Stephanie Barbon, Curator, for the exhibition "A la Surface de l'eau", parcours d'art contemporain de Fontenay-le-Comte, France.

Le travail de Julia Pallone, artiste qui fut en résidence à la Maison Chevolleau en 2003, se situe dans plusieurs domaines (dessins, installations, constructions ou performances), et développe une vision poétique du monde, empreinte de fragilité. Elle procède par analogie, ressemblance ou évocation d’idées. En s’inspirant de rêves et de mythologies, d’histoires et de géographies,  elle crée des images où les mondes végétal, animal et humain se mêlent ; où les univers se pénètrent, précaire tentative d’investir un lieu, voire de le traverser. Son travail s’oriente vers la notion d’excroissance, du corps et de ses possibles transformations. Les images de Julia Pallone matérialisent souvent une « transition », un « passage » d’un état à un autre, d’une croyance à une autre... lieu ou quelque chose peut poindre ou un renversement advenir.

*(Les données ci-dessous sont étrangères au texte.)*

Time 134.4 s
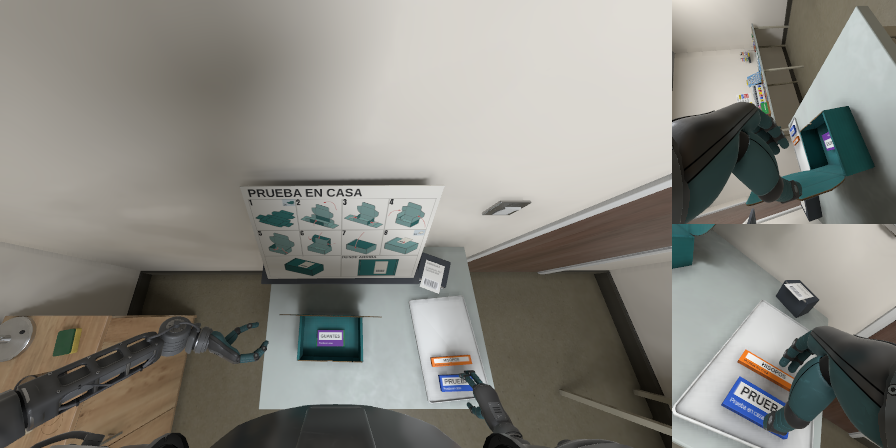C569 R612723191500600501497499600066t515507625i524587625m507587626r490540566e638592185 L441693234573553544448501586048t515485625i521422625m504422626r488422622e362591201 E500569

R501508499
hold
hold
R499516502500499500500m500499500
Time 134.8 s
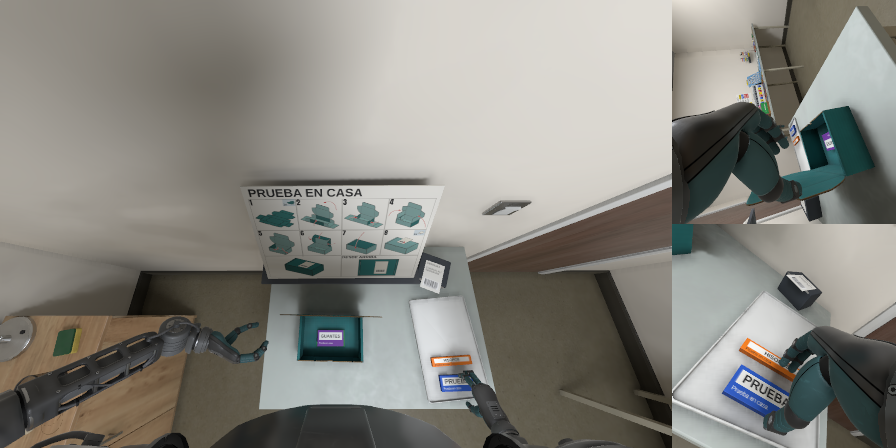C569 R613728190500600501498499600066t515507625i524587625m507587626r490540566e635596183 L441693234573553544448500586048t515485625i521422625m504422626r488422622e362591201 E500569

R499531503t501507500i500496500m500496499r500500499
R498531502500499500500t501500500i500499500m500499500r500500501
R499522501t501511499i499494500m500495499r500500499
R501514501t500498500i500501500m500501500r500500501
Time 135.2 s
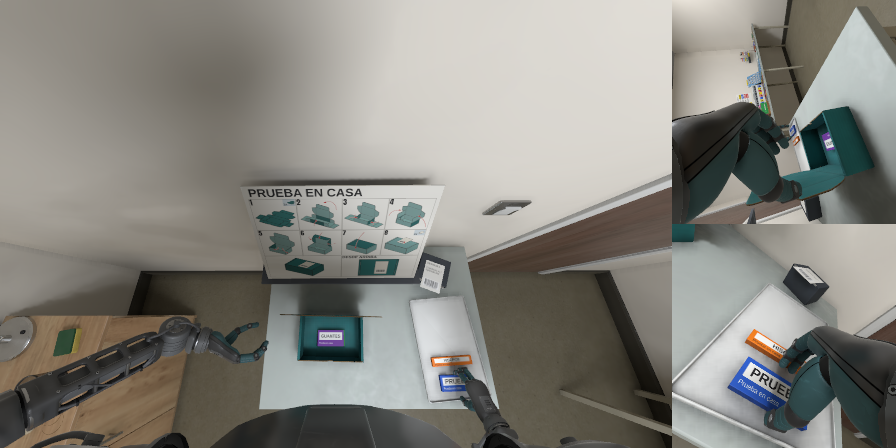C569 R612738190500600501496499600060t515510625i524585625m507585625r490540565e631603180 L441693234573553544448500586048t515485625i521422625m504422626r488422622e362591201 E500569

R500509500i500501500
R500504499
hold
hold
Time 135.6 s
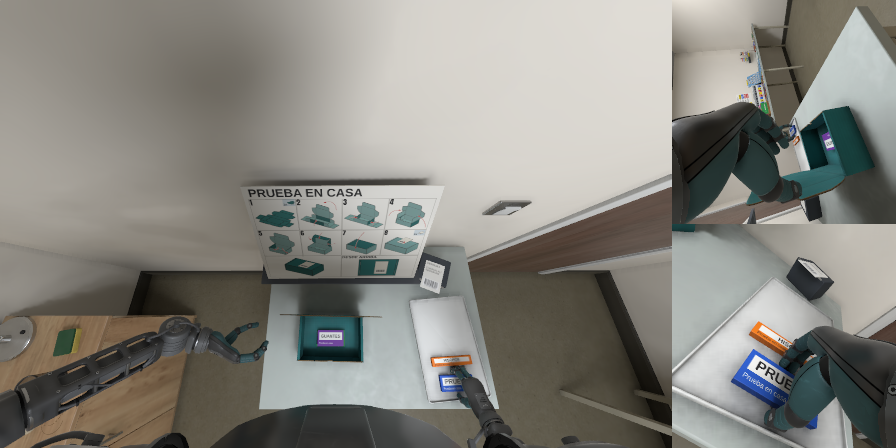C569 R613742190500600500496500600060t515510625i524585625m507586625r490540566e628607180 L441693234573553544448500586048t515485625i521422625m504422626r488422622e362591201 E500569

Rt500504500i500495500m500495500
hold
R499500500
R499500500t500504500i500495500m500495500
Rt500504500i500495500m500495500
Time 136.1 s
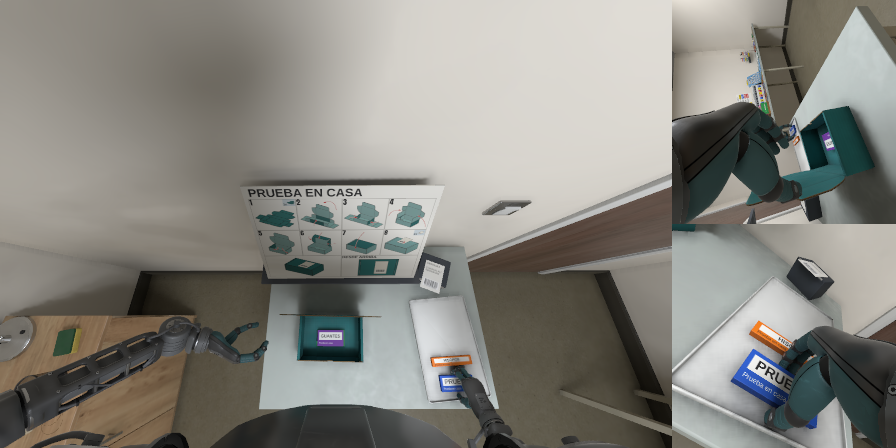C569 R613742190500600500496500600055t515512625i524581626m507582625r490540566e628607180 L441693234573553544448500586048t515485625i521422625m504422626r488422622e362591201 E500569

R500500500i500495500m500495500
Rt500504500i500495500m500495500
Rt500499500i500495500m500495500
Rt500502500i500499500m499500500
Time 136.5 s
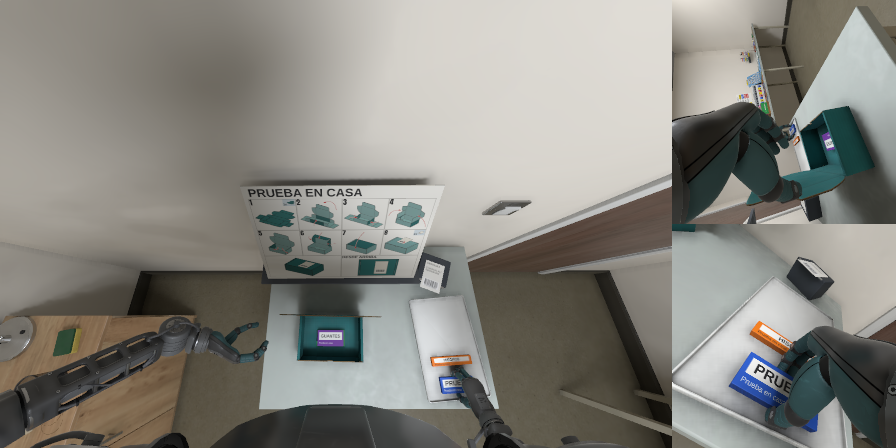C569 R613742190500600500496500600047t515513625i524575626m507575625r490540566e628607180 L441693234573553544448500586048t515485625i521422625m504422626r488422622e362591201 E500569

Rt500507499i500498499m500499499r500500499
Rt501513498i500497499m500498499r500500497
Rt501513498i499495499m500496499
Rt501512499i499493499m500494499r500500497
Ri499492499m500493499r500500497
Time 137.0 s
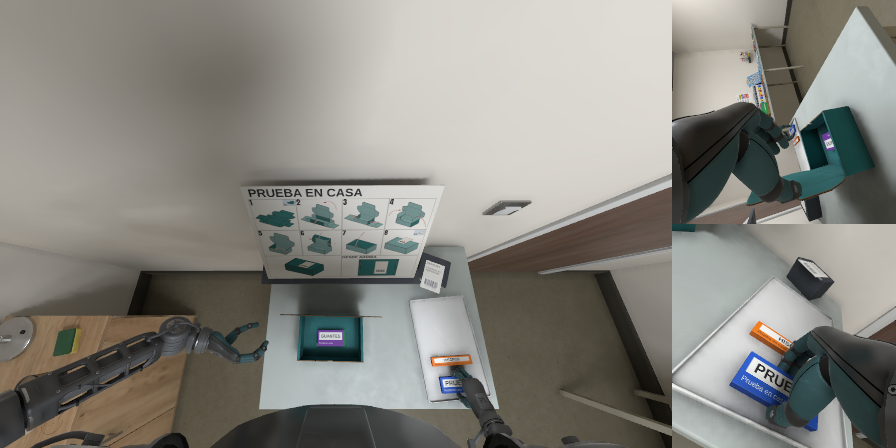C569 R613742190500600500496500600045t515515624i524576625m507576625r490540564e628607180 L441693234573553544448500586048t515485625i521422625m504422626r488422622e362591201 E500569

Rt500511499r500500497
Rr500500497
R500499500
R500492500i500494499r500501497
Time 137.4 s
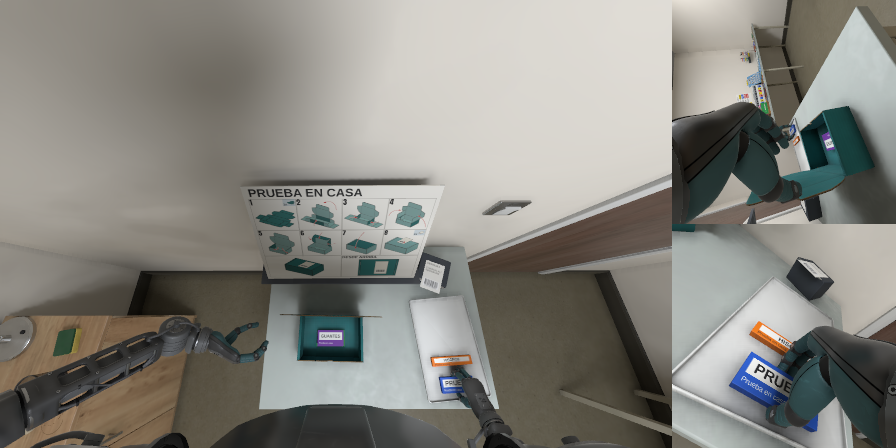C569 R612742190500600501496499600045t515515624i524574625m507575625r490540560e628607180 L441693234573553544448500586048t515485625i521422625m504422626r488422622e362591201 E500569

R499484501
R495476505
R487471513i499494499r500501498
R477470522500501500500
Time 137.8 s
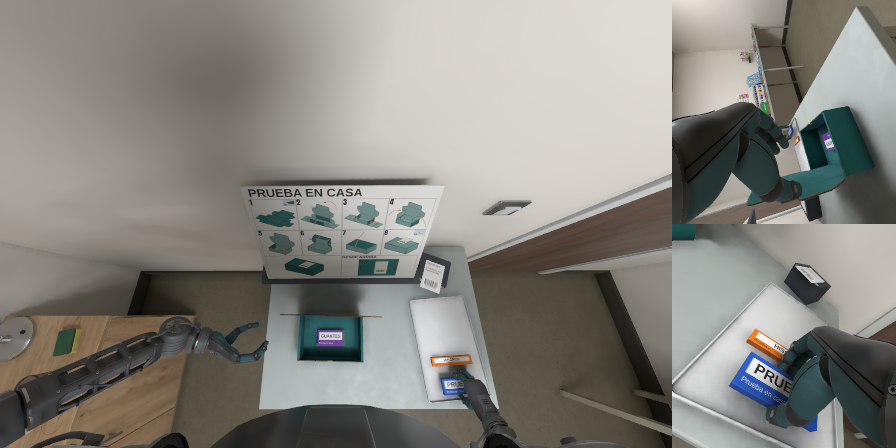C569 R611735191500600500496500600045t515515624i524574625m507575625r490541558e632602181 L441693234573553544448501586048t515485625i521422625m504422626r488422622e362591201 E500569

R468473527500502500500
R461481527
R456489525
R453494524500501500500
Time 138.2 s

Le triptyque photographique présenté sur la façade du bâtiment des Bains s’intitule « Je voulais qu’en ouvrant la bouche elle fasse un arc-en-ciel ». Cette série d’images montre un modèle nu, physiquement absorbé par un fond coloré. Les images sont ambiguës ; il n’y a cependant pas  d’effets spéciaux, il s’agit juste d’encres colorées se dissolvant dans l’eau. Ce triptyque peut être interprété de différentes façons : il peut faire référence à l’idée du fond et de la forme, à l’idée de noyade, de disparition, et même de suicide. Il peut aussi se référer  à des images de l’Histoire de l’Art, de la peinture de la Renaissance Italienne, à l’Histoire du Nu, ou encore aux icônes de l’Art Religieux.